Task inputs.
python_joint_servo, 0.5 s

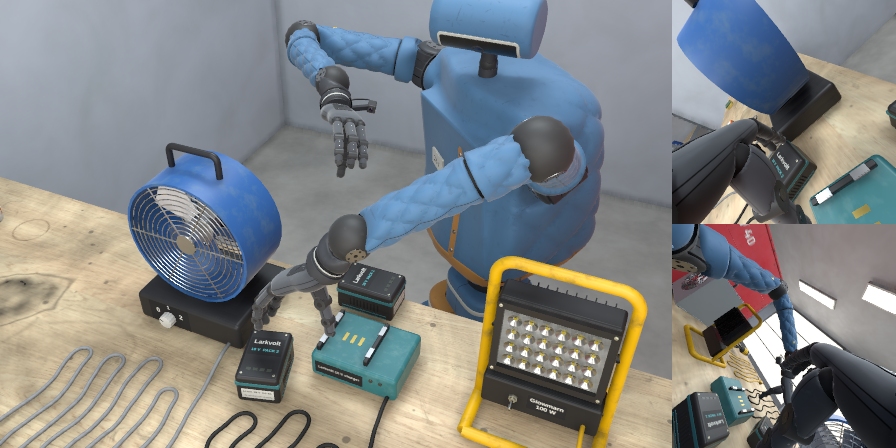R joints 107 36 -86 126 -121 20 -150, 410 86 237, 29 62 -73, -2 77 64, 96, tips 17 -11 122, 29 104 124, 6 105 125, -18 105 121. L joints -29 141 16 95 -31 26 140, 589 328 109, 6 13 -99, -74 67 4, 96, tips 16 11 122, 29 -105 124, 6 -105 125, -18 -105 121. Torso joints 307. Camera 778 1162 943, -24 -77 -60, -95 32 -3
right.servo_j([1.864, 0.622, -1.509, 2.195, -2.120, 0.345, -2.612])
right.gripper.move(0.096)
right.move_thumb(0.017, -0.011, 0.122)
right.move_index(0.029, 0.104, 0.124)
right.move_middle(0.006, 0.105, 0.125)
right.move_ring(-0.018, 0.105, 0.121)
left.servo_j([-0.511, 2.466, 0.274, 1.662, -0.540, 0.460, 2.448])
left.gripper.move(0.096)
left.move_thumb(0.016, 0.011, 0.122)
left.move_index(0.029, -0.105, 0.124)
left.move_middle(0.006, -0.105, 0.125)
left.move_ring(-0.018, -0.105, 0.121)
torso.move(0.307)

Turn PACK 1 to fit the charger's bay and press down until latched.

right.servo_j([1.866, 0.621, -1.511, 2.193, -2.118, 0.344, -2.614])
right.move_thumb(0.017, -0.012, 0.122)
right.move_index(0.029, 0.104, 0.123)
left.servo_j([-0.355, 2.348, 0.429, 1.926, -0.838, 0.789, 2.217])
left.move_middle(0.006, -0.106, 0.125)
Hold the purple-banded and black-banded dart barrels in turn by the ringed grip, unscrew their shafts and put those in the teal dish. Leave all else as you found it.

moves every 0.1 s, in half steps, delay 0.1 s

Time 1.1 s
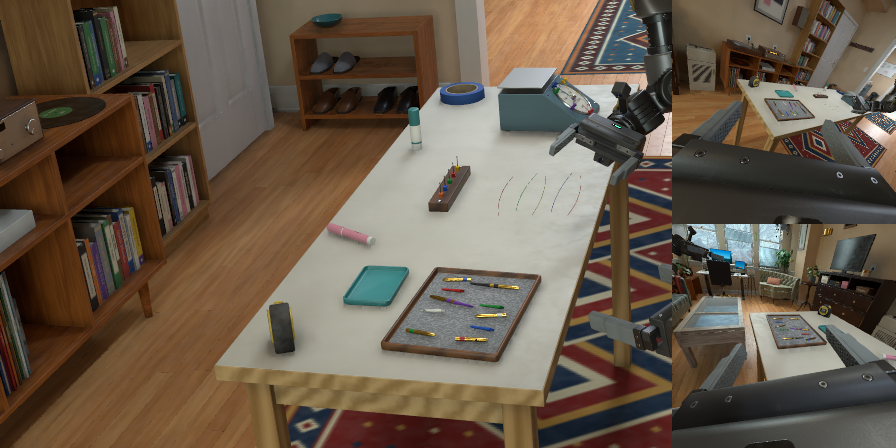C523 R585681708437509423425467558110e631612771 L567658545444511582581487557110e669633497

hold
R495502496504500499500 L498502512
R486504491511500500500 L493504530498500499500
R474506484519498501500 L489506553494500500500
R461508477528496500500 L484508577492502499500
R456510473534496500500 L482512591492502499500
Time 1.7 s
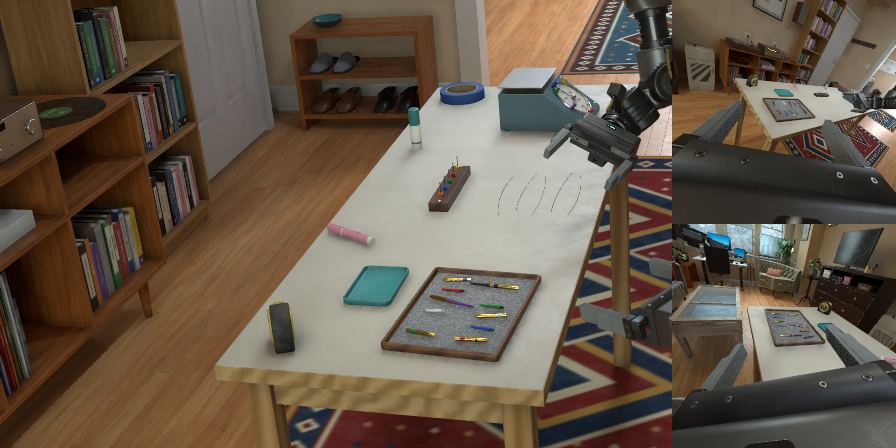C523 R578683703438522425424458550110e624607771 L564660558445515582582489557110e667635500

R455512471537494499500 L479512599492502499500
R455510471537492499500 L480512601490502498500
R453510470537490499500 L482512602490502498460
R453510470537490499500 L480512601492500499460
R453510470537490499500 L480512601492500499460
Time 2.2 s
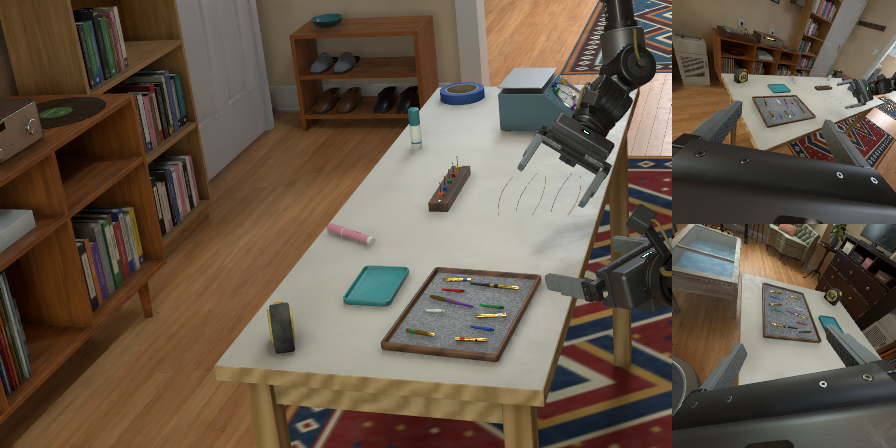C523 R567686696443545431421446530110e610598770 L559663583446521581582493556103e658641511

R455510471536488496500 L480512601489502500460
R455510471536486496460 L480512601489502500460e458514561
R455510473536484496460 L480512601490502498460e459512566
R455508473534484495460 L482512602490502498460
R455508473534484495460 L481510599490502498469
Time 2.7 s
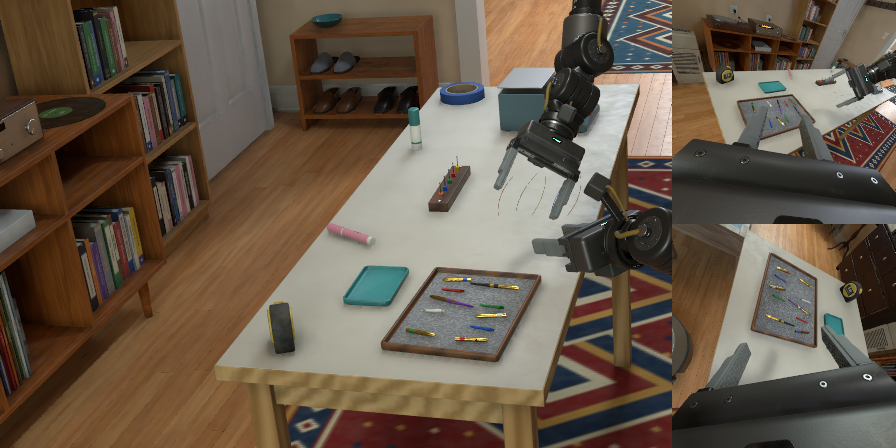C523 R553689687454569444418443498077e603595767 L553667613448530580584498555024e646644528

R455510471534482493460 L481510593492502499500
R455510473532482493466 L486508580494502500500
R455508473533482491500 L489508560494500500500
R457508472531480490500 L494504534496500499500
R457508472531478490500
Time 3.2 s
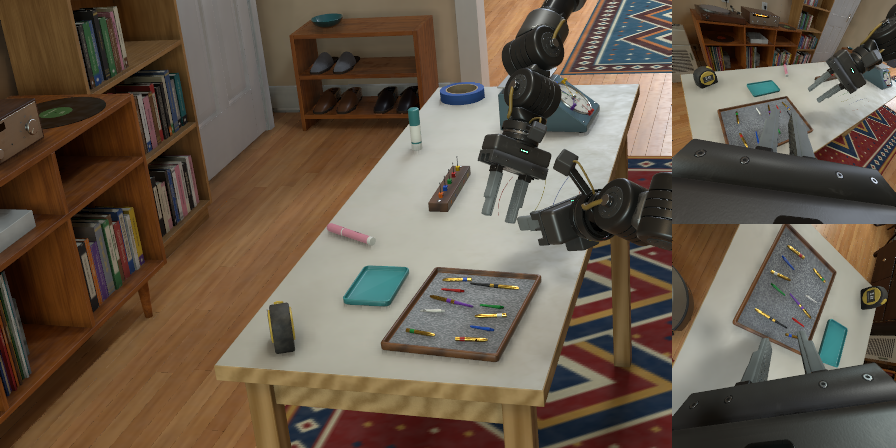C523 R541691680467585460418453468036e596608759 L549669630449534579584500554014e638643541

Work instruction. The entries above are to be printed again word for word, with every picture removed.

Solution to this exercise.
python_joint_servo, 0.5 s

R joints 107 36 -86 126 -121 20 -150, 410 86 237, 29 62 -73, -2 77 64, 96, tips 17 -11 122, 29 104 124, 6 105 125, -18 105 121. L joints -29 141 16 95 -31 26 140, 589 328 109, 6 13 -99, -74 67 4, 96, tips 16 11 122, 29 -105 124, 6 -105 125, -18 -105 121. Torso joints 307. Camera 778 1162 943, -24 -77 -60, -95 32 -3
right.servo_j([1.864, 0.622, -1.509, 2.195, -2.120, 0.345, -2.612])
right.gripper.move(0.096)
right.move_thumb(0.017, -0.011, 0.122)
right.move_index(0.029, 0.104, 0.124)
right.move_middle(0.006, 0.105, 0.125)
right.move_ring(-0.018, 0.105, 0.121)
left.servo_j([-0.511, 2.466, 0.274, 1.662, -0.540, 0.460, 2.448])
left.gripper.move(0.096)
left.move_thumb(0.016, 0.011, 0.122)
left.move_index(0.029, -0.105, 0.124)
left.move_middle(0.006, -0.105, 0.125)
left.move_ring(-0.018, -0.105, 0.121)
torso.move(0.307)

Turn PACK 1 to fit the charger's bay and press down until latched.

right.servo_j([1.866, 0.621, -1.511, 2.193, -2.118, 0.344, -2.614])
right.move_thumb(0.017, -0.012, 0.122)
right.move_index(0.029, 0.104, 0.123)
left.servo_j([-0.355, 2.348, 0.429, 1.926, -0.838, 0.789, 2.217])
left.move_middle(0.006, -0.106, 0.125)
Hold the purple-banded and black-banded dart barrels in turn by the ringed grip, unscrew their shafts and put those in the teal dish. Leave all else as you found it.

moves every 0.1 s, in half steps, delay 0.1 s

Time 1.1 s
C523 R585681708437509423425467558110e631612771 L567658545444511582581487557110e669633497

hold
R495502496504500499500 L498502512
R486504491511500500500 L493504530498500499500
R474506484519498501500 L489506553494500500500
R461508477528496500500 L484508577492502499500
R456510473534496500500 L482512591492502499500
Time 1.7 s
C523 R578683703438522425424458550110e624607771 L564660558445515582582489557110e667635500

R455512471537494499500 L479512599492502499500
R455510471537492499500 L480512601490502498500
R453510470537490499500 L482512602490502498460
R453510470537490499500 L480512601492500499460
R453510470537490499500 L480512601492500499460
Time 2.2 s
C523 R567686696443545431421446530110e610598770 L559663583446521581582493556103e658641511

R455510471536488496500 L480512601489502500460
R455510471536486496460 L480512601489502500460e458514561
R455510473536484496460 L480512601490502498460e459512566
R455508473534484495460 L482512602490502498460
R455508473534484495460 L481510599490502498469
Time 2.7 s
C523 R553689687454569444418443498077e603595767 L553667613448530580584498555024e646644528

R455510471534482493460 L481510593492502499500
R455510473532482493466 L486508580494502500500
R455508473533482491500 L489508560494500500500
R457508472531480490500 L494504534496500499500
R457508472531478490500
Time 3.2 s
C523 R541691680467585460418453468036e596608759 L549669630449534579584500554014e638643541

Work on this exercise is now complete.